This week, we have a two-part blog diving into the 21st Century Cures Act. Part 1, published Monday, examined the effect of the Cures Act on interoperability and information blocking applied to providers. Today, Part 2 explores how information blocking applies to health IT (HIT) developers.
The topic of information blocking and Electronic Health Records (EHRs) has entered a new chapter with the enactment of the 21st Century Cures Act (Cures Act).
The root cause of information blocking complaints can be difficult to pinpoint. Each case of potential information blocking should be evaluated on its individual merits. The actions performed by various roles in potential information blocking cases can impact the outcome and determination of information blocking cases differently.
The Office of the National Coordinator’s (ONC) report on information blocking outlined examples of information blocking by HIT developers as well as strategies for preventing information blocking. ONC’s report frames the discussion through anecdotal evidence shared to them as complaints from industry stakeholders. These complaints center mostly on business practices of HIT developers related to high fees, using proprietary data formats to lock in customers to a given product or restricting a provider’s ability to use or exchange information within their EHR system (including providers transitioning EHR systems).
ONC notes costs and charges for exchange of information may not necessarily constitute information blocking. It does observe large variations in fees charged, especially where some fees seem to be charged for no reason except to restrict providers into only exchanging health information with organizations that have the same EHR technology or proprietary platforms and networks. ONC also states that each case of potential information blocking must be reviewed on its own merits, and only calls out a few limited scenarios that should be considered information blocking, such as the use of a “kill switch.” A kill switch refers to functionality allowing a HIT developer to prevent a provider’s access and use of their EHR system, such as upon nonpayment of software fees.
Additionally, ONC outlines a government-led strategy on information blocking. This strategy involves education on HIPAA privacy and security issues, creation of rules of the road for fair information exchange, constraint of standards and greater transparency in HIT and EHR options and costs.
The strategy for ONC includes the creation of their Enhanced Oversight and Accountability rule which was finalized last fall and lets ONC and their accrediting bodies conduct surveillance on certified EHR technology (CEHRT) to ensure the CEHRT is providing the functionalities and standards required under ONC’s certification program, especially those related to interoperability. This rule pushes beyond the disclosure statements and previous level of surveillance required by the ONC. If a CEHRT is found to be deficient, it can have its certification suspended or terminated.

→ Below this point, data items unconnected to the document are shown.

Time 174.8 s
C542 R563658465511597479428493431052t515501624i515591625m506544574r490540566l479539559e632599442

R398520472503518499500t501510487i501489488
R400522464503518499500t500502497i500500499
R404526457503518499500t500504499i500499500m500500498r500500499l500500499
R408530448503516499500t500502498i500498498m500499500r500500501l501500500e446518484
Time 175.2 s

Enacted in December 2016, the Cures Act defines information blocking conducted by a HIT developer as a practice the HIT developer knows or should know “is likely to interfere with, prevent, or materially discourage access, exchange, or use of electronic health information.”

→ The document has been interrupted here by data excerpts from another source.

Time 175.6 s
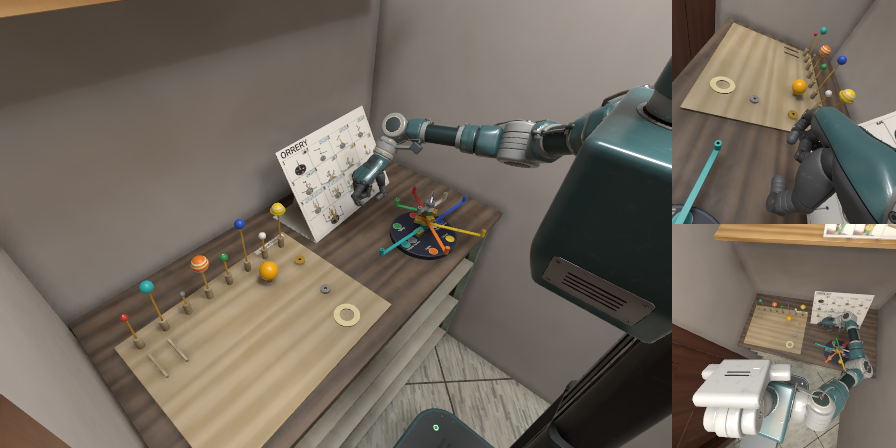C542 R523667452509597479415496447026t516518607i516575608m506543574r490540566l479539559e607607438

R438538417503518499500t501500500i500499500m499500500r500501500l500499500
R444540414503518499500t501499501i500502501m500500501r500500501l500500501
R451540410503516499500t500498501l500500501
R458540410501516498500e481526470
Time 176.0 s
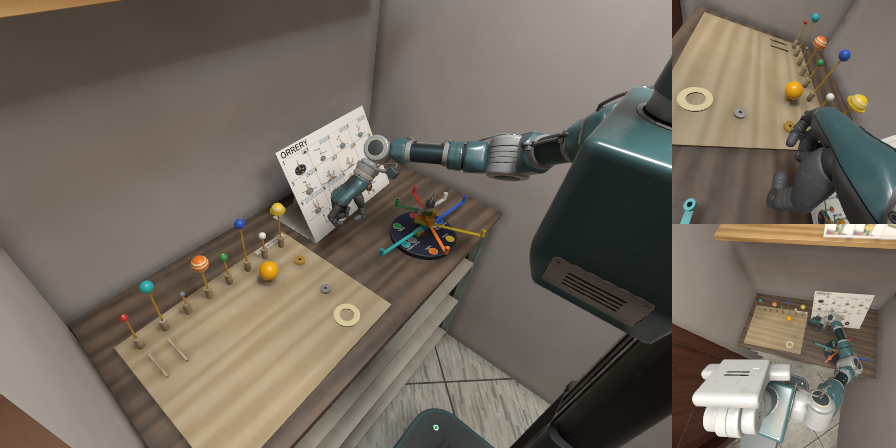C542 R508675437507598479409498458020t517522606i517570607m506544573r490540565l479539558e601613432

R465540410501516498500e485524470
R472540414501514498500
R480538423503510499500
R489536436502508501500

This places the standard for HIT developers at a higher bar than that of providers because a HIT developer is not required to have full knowledge of a practice interfering with access, exchange or use of health information. This presents some level of due diligence for the HIT developer to investigate and review potential issues to determine if they may rise to the level of information blocking.

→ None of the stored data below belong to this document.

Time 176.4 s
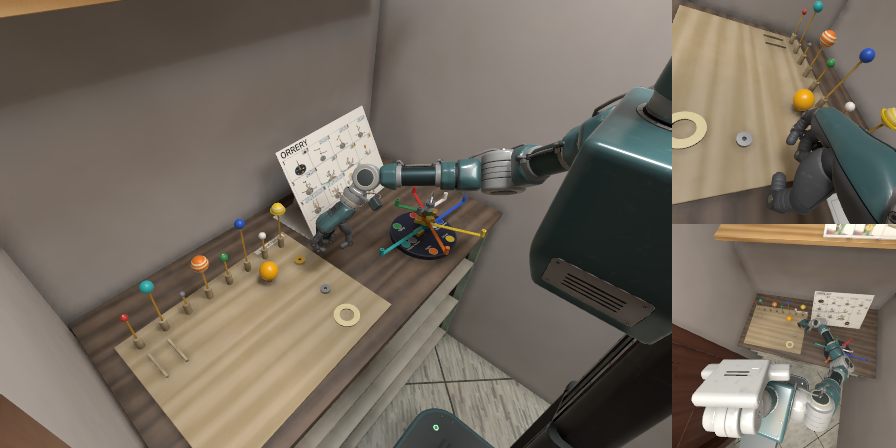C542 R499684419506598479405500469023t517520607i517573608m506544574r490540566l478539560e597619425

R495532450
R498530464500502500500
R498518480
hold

The Cures Act grants the Office of the Inspector General (OIG) authority to investigate claims of information blocking or falsely attesting to the conditions of certification. OIG has the authority to penalize HIT developers found to be information blocking up to $1 million per violation.
The Cures Act is still fresh, and we are still awaiting regulatory guidance, such as practices that may be excluded from the definition of information blocking. The Cures Act requires the secretary of the Department of Health and Human Services to issue regulations clarifying reasonable and necessary activities which would not be included in the definition of information blocking as outlined by the Cures Act. The OIG has not yet made public the results of any reviews nor applied any penalties, but they do have the green light to advance their enforcement role. The HIT developer market will also likely react as information blocking cases are resolved.
Developments in and around information blocking affect the health care industry at all levels: HIT developers need to know the new requirements and address compliance, and patients should be aware of these requirements to better understand the rights they have pertaining to their electronic health information. Finally, providers need to be aware of these requirements, as they can impact business and access to health information. HIT industry leaders can keep an eye on developments involving information blocking by monitoring CEHRT implementations and understanding the requirements.